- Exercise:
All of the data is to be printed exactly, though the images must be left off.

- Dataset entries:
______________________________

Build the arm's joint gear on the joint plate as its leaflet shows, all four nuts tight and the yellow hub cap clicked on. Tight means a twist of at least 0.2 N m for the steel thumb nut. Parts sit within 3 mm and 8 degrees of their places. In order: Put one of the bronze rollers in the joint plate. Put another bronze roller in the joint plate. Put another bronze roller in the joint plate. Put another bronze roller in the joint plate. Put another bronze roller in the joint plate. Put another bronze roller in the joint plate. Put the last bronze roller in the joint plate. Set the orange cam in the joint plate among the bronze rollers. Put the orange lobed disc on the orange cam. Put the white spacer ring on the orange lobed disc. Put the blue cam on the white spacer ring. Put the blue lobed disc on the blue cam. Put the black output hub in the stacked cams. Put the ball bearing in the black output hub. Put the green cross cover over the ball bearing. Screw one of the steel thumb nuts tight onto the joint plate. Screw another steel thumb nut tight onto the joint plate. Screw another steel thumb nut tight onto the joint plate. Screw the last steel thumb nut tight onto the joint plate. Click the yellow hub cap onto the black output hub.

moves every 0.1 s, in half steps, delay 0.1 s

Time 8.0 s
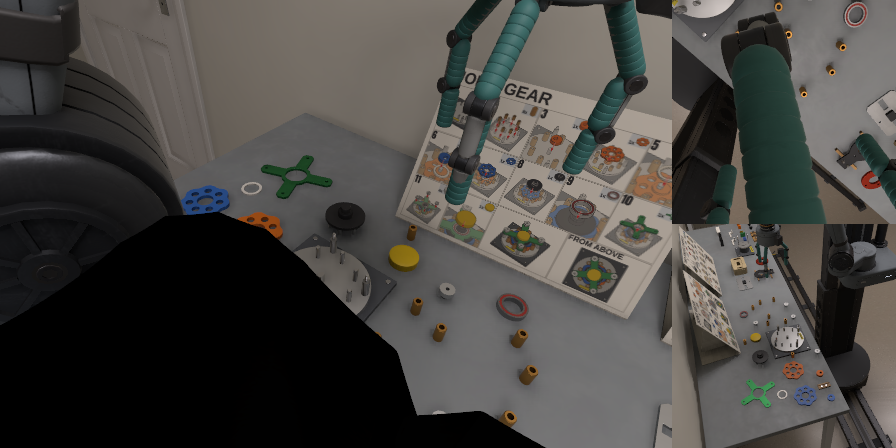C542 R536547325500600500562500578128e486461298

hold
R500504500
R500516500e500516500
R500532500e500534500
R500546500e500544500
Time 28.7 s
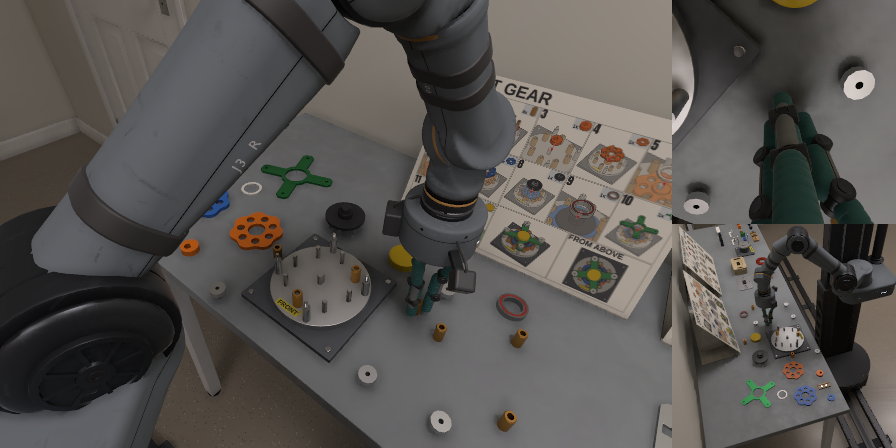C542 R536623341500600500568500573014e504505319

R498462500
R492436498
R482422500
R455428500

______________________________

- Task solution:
Build the arm's joint gear on the joint plate as its leaflet shows, all four nuts tight and the yellow hub cap clicked on. Tight means a twist of at least 0.2 N m for the steel thumb nut. Parts sit within 3 mm and 8 degrees of their places. In order: Put one of the bronze rollers in the joint plate. Put another bronze roller in the joint plate. Put another bronze roller in the joint plate. Put another bronze roller in the joint plate. Put another bronze roller in the joint plate. Put another bronze roller in the joint plate. Put the last bronze roller in the joint plate. Set the orange cam in the joint plate among the bronze rollers. Put the orange lobed disc on the orange cam. Put the white spacer ring on the orange lobed disc. Put the blue cam on the white spacer ring. Put the blue lobed disc on the blue cam. Put the black output hub in the stacked cams. Put the ball bearing in the black output hub. Put the green cross cover over the ball bearing. Screw one of the steel thumb nuts tight onto the joint plate. Screw another steel thumb nut tight onto the joint plate. Screw another steel thumb nut tight onto the joint plate. Screw the last steel thumb nut tight onto the joint plate. Click the yellow hub cap onto the black output hub.

moves every 0.1 s, in half steps, delay 0.1 s

Time 8.0 s
C542 R536547325500600500562500578128e486461298

hold
R500504500
R500516500e500516500
R500532500e500534500
R500546500e500544500
Time 28.7 s
C542 R536623341500600500568500573014e504505319

R498462500
R492436498
R482422500
R455428500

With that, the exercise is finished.